The film opens up with two men setting up a long white flag that goes down the flag pole. They set up the flag on the edge of a cliff that overlooks a valley and the houses in the distance. It is Tibetan New Year. A few more men then enter the scene. They start a small fire in a bowel, they then ring a bell, sing a song, and throw flour into the air to bless the flag. The village is located in the Himalayan Mountains at an altitude of 8,500 feet; the villagers raise an animal that thrives at this altitude. The animal they raise is the zomo, it is a hybrid between a yak and a cow, a zomo can produce more milk than either species.

==Cast==
Narrated by Naomi Bishop.

==Production==
Naomi Bishop wrote an article about the village of Melamchi, focusing particularly on their farming of zomo in 1989; it was published Human Ecology 17th volume. In the article she talks about topics that are not covered in the film, and goes into more details with topics discussed in the film. One of the topics that is discussed in the article and not included in the film is that the fields that zomo herders live in are away from the village in huts called Goths.
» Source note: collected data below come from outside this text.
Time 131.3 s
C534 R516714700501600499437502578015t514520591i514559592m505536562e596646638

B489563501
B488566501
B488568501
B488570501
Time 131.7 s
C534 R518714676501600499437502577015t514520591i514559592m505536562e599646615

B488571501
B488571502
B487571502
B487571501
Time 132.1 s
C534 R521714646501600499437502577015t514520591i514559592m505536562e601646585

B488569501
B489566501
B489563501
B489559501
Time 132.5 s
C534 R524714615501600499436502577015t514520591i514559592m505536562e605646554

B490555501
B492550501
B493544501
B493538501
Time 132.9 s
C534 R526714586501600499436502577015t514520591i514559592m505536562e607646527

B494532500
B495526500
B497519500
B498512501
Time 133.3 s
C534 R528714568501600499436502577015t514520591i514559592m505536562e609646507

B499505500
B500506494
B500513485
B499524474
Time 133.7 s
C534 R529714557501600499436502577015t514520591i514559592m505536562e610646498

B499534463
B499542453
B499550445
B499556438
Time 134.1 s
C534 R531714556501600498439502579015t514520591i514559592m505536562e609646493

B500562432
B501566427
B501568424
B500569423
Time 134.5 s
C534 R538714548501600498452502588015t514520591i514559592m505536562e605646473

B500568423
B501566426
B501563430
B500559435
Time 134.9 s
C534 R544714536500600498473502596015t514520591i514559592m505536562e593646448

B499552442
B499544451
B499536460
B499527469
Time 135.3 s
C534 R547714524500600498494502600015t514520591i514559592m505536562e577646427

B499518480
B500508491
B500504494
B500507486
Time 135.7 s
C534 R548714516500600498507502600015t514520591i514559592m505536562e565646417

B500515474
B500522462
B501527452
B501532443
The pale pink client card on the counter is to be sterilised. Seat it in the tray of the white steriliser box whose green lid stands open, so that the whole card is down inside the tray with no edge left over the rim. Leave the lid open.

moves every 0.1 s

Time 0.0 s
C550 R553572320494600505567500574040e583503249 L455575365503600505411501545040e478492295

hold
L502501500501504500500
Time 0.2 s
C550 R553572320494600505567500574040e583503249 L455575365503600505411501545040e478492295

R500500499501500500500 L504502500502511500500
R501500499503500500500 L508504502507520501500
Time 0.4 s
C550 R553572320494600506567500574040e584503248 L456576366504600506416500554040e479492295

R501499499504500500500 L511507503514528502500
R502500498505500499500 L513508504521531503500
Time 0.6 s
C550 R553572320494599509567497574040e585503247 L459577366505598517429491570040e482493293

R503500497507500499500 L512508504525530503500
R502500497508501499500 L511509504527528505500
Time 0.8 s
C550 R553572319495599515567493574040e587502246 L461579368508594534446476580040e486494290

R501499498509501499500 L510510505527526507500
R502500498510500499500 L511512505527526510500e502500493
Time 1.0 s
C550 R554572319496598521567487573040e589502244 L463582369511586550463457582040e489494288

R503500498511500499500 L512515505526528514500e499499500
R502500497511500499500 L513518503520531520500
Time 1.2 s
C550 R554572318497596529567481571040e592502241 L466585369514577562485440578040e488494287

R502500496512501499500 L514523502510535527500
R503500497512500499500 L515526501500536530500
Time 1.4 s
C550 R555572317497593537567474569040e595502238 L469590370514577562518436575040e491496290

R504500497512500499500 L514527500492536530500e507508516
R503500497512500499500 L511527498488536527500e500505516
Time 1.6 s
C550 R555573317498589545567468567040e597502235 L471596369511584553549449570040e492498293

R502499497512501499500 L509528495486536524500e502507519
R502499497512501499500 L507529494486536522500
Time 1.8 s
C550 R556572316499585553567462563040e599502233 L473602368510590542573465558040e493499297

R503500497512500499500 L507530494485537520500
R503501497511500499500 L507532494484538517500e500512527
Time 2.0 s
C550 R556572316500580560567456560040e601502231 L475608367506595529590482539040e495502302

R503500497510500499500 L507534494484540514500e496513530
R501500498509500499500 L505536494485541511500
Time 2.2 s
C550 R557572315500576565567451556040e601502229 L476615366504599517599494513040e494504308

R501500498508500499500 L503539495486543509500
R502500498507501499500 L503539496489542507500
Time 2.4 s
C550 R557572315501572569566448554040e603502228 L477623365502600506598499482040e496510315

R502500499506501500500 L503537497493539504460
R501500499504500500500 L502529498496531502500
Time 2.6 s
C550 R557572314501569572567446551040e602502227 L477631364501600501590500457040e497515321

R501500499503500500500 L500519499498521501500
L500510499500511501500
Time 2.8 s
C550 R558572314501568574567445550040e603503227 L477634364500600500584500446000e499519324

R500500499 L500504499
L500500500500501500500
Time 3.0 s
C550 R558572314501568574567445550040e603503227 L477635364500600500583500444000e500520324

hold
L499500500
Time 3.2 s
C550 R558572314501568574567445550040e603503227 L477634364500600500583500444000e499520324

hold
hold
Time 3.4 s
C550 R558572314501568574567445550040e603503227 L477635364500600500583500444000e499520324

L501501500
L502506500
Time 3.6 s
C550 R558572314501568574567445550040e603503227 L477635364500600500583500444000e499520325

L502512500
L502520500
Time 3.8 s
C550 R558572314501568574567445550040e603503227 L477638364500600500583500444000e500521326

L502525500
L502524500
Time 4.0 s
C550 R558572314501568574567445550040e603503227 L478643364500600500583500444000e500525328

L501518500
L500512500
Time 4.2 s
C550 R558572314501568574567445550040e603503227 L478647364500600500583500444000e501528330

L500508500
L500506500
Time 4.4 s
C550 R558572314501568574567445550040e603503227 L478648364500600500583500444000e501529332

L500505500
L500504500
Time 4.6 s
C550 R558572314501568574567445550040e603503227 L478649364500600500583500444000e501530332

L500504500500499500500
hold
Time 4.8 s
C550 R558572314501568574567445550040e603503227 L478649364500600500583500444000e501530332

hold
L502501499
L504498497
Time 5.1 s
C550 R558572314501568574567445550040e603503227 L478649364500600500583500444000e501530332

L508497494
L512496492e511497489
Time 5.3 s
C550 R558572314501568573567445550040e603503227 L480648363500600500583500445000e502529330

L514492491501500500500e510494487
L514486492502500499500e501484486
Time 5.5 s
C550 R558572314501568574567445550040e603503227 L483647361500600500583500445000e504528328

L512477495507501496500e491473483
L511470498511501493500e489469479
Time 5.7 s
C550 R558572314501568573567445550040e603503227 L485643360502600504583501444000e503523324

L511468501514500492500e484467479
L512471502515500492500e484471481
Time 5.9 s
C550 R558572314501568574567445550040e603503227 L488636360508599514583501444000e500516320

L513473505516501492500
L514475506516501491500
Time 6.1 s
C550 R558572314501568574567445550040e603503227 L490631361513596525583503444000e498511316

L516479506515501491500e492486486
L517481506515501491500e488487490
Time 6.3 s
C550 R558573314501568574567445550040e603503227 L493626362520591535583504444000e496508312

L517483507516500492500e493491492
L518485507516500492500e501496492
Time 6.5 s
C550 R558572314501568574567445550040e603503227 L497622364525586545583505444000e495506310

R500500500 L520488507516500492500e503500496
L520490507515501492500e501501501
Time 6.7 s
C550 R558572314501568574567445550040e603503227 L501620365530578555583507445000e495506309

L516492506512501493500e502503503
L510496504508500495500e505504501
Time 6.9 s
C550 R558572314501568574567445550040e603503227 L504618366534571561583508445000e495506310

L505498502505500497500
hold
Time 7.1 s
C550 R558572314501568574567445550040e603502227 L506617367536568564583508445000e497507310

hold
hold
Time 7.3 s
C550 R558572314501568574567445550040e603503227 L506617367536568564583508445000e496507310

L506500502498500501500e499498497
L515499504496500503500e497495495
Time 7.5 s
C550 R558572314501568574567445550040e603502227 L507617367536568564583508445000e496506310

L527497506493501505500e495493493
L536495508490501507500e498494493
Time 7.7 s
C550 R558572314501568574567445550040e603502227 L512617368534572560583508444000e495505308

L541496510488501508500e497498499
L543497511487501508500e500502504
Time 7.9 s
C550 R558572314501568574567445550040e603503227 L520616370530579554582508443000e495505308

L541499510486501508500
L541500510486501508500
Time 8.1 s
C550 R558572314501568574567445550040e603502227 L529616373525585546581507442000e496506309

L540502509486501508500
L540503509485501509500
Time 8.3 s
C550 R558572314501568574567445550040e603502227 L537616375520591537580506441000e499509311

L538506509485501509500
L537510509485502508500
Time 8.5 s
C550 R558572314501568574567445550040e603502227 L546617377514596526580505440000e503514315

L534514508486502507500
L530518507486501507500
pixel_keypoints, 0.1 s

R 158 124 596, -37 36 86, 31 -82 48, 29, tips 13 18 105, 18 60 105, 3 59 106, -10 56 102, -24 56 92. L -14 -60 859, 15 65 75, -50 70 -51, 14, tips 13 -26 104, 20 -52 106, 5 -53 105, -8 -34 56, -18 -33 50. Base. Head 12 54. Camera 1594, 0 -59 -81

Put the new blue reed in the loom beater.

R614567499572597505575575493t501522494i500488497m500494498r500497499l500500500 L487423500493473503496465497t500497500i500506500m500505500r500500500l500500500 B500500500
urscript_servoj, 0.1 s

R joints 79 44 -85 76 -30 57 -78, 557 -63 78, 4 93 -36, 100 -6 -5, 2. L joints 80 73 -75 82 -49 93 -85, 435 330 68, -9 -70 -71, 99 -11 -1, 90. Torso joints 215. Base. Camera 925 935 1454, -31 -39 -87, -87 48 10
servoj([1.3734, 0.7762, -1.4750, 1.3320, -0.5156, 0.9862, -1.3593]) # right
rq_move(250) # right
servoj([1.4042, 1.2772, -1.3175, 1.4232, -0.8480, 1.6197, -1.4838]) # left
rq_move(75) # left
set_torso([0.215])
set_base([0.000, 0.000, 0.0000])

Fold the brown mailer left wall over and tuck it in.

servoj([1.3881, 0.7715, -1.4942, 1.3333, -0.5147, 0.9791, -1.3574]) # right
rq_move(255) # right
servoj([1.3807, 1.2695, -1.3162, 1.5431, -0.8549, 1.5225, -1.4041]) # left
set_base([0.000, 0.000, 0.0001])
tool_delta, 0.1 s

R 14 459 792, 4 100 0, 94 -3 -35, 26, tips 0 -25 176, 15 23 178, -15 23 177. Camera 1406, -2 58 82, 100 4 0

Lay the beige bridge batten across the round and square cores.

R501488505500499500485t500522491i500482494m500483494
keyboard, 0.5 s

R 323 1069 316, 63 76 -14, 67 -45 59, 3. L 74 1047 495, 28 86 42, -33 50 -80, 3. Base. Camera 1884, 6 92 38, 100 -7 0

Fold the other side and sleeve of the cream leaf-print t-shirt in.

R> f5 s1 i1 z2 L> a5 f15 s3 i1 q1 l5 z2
The majority of the film was shot between the years 1986–1989; the rest of the film was shot between the years 1971–1972 and in 1993.

==Reception==
The film was reviewed in American Anthropologist in 1998 by James Fisher. He said the film "Sometimes... raise more questions than they answer." Despite this criticism, James said that it accurately tells the story of the people of this village and is one of the best ethnographic films about Nepal.